Teen gets vaccinated, rebelling against anti-vaxxer mom

Elias Hubbard
February 12, 2019

But it wasn't until speaking with friends that he realized he was the only one out of his peer group to not have had the life-saving vaccinations.

Lindenberger's opinion on vaccinations hasn't changed his mother's mind, but Wheeler did say it's been a learning experience. I'd assume that I can get them on my own, but I've just never had a conversation with anyone about the subject.

The B.C. Centre for Disease Control tracks child immunization and reports that 82.1 per cent of children aged seven had been immunized for measles in 2018, compared to 88.4 per cent in 2017 and 90.2 per cent in 2016. "Even though I'm 18, I don't pull that card".

An Ohio teenager recently got vaccinated, against the wishes of his mother, after he conducted his own research that challenged what he'd been told during his childhood.

"It was like him spitting on me", Wheeler told Undark. You don't know what you're talking about.

OH is one of several states where parents can make that decision.

Jill Wheeler, the mother of Ethan Lindenberger, 18, vaccinated her oldest daughter and partially vaccinated her oldest son. The oral vaccine started giving people polio. Despite measles being officially declared "eliminated in the United States" in 2000, the number of measles cases have been increasing ever since, with 79 cases already in 2019, a lot of them in Washington state. His mother has already indicated that she will not allow his 16-year old brother to be immunized, although he wants it, Lindenberger said.

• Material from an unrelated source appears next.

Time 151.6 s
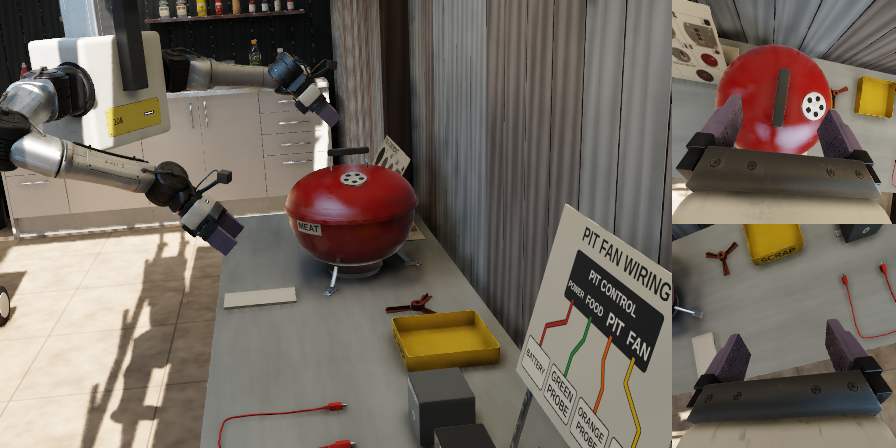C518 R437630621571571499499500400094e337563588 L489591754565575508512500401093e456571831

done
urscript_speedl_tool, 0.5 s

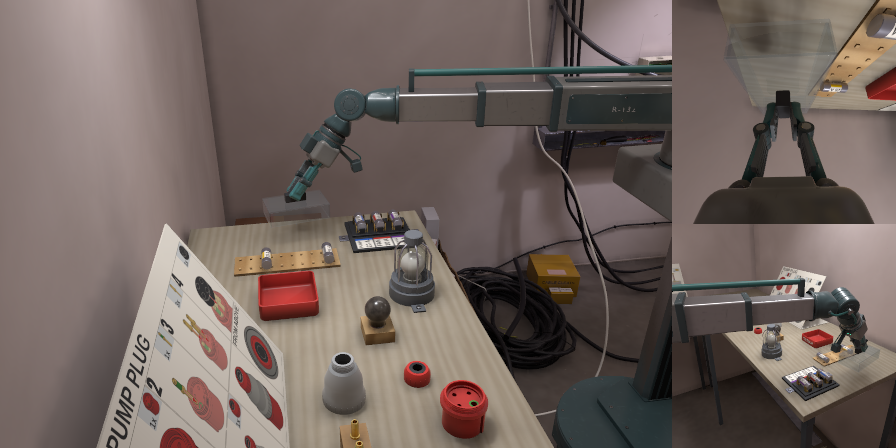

"More children in the WHO European Region are being vaccinated against measles than ever before; but progress has been uneven between and within countries, leaving increasing clusters of susceptible individuals unprotected, and resulting in a record number of people affected by the virus in 2018", the United Nations agency said this week in a news release.

The report comes as both Canada and the United States face another year of measles outbreaks such as one now underway in Washington State and OR, where support for anti-vaccination has been notable.

The law requires the government to provide free immunization to infants and children up to 5 years of age for vaccine-preventable diseases such as measles, tuberculosis diphtheria, tetanus and pertussis; poliomyelitis; mumps; Hepatitis-B; and H. Influenza type B (HIB).

In 2015, at least 95 cases of measles were reported nationwide by the end of January. Lindenberger says his parents do not believe in vaccinations unless absolutely necessary. This is the scientific argument for a public health policy that aims at 100% vaccination coverage.